Congenital disorder of oxygen sensing: association of the homozygous Chuvash polycythemia VHL mutation with thrombosis and vascular abnormalities but not tumors.

Adaptation to hypoxia is critical for survival and regulates multiple processes, including erythropoiesis and vasculogenesis. Chuvash polycythemia is a hypoxia-sensing disorder characterized by homozygous mutation (598C>T) of von Hippel-Lindau gene (VHL), a negative regulator of hypoxia sensing. Although endemic to the Chuvash population of Russia, this mutation occurs worldwide and originates from a single ancient event. That VHL 598C>T homozygosity causes elevated normoxic levels of the transcription factor hypoxia inducible factor-1alpha (HIF-1alpha), serum erythropoietin and hemoglobin is known, but the disease phenotype has not been documented in a controlled manner. In this matched cohort study, VHL 598C>T homozygosity was associated with vertebral hemangiomas, varicose veins, lower blood pressures, and elevated serum vascular endothelial growth factor (VEGF) concentrations (P <.0005), as well as premature mortality related to cerebral vascular events and peripheral thrombosis. Spinocerebellar hemangioblastomas, renal carcinomas, and pheochromocytomas typical of classical VHL syndrome were not found, suggesting that overexpression of HIF-1alpha and VEGF is not sufficient for tumorigenesis. Although hemoglobin-adjusted serum erythropoietin concentrations were approximately 10-fold higher in VHL 598C>T homozygotes than in controls, erythropoietin response to hypoxia was identical. Thus, Chuvash polycythemia is a distinct VHL syndrome manifested by thrombosis, vascular abnormalities, and intact hypoxic regulation despite increased basal expression of hypoxia-regulated genes.

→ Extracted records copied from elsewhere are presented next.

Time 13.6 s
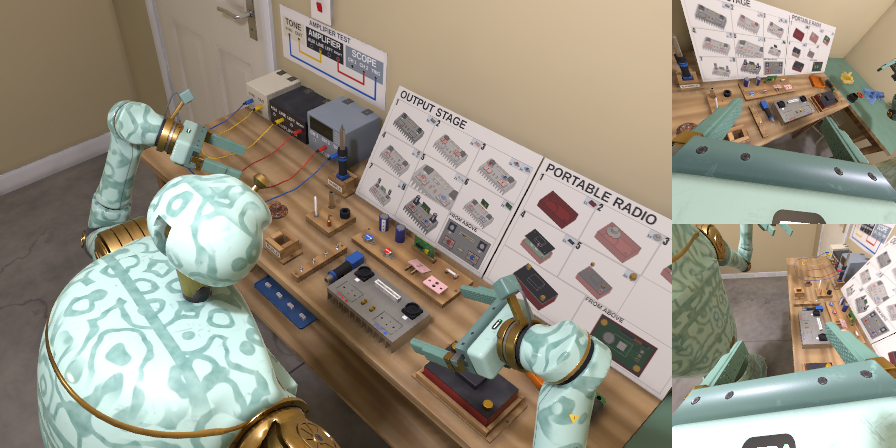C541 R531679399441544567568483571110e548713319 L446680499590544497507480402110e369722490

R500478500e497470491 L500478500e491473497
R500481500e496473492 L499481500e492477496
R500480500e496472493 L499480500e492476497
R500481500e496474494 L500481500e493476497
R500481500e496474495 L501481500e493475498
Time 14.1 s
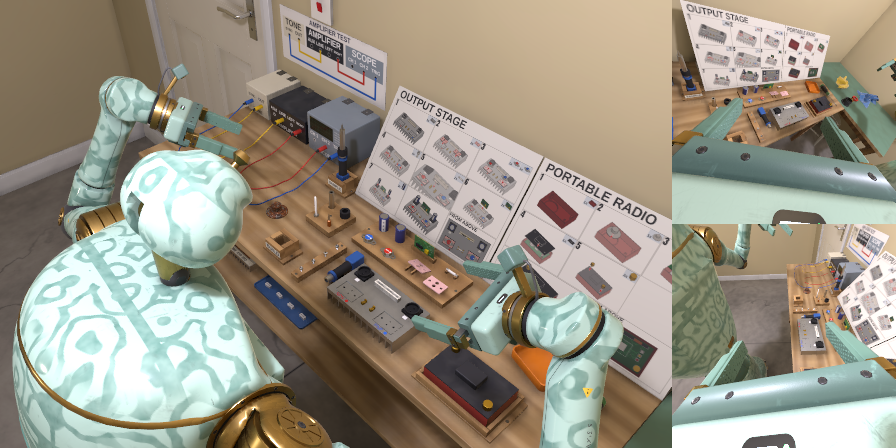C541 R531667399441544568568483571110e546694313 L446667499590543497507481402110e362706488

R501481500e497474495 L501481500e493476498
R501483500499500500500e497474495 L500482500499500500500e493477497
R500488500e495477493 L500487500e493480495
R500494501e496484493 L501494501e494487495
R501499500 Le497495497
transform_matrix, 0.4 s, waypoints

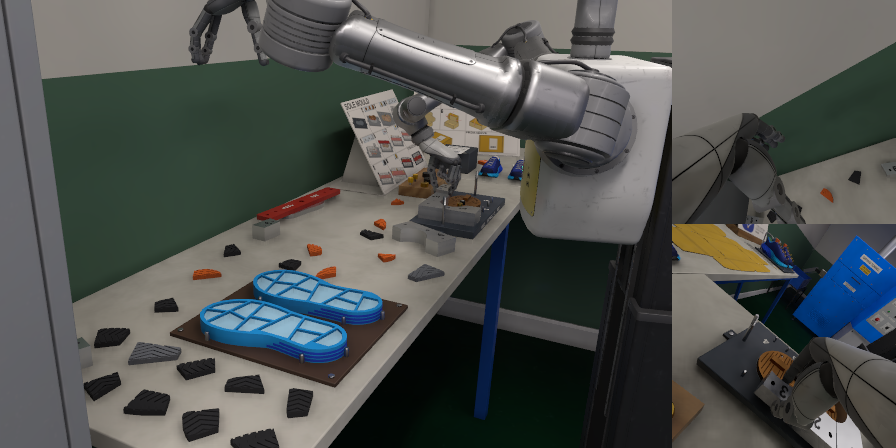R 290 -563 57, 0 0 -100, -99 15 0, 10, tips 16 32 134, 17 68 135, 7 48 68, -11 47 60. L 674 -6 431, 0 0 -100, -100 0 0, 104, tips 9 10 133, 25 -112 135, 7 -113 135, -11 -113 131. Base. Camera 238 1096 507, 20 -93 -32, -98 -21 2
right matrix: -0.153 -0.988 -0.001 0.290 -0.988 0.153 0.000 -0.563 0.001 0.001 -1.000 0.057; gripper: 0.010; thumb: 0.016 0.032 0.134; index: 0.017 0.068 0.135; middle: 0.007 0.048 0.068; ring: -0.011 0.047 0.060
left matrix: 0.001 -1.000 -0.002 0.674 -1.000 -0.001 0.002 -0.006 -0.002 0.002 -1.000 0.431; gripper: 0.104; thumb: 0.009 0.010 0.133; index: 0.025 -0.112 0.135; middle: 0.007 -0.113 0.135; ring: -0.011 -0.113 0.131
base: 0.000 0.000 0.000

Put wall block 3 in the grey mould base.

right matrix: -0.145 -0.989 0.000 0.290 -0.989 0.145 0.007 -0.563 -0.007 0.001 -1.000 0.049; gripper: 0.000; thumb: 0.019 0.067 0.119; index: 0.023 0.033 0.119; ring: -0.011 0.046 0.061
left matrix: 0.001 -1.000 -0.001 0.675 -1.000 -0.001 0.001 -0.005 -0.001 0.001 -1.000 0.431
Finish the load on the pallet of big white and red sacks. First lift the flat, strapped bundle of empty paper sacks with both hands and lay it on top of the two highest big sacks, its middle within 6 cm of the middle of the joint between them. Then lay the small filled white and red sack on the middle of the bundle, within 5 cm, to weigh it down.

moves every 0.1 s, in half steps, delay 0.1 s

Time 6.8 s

The worldwide distribution of the VHL 598C>T mutation indicates a single founding event.

The first congenital defect of hypoxia-sensing homozygosity for VHL 598C>T mutation was recently identified in Chuvash polycythemia. Subsequently, we found this mutation in 11 unrelated individuals of diverse ethnic backgrounds. To address the question of whether the VHL 598C>T substitution occurred in a single founder or resulted from recurrent mutational events in human evolution, we performed haplotype analysis of 8 polymorphic markers covering 340 kb spanning the VHL gene on 101 subjects bearing the VHL 598C>T mutation, including 72 homozygotes (61 Chuvash and 11 non-Chuvash) and 29 heterozygotes (11 Chuvash and 18 non-Chuvash), and 447 healthy unrelated individuals from Chuvash and other ethnic groups. The differences in allele frequencies for each of the 8 markers between 447 healthy controls (598C) and 101 subjects bearing the 598T allele (P < 10(-7)) showed strong linkage disequilibrium. Haplotype analysis indicated a founder effect. We conclude that the VHL 598C>T mutation, the most common defect of congenital polycythemia yet found, was spread from a single founder 1,000 to 62,000 years ago.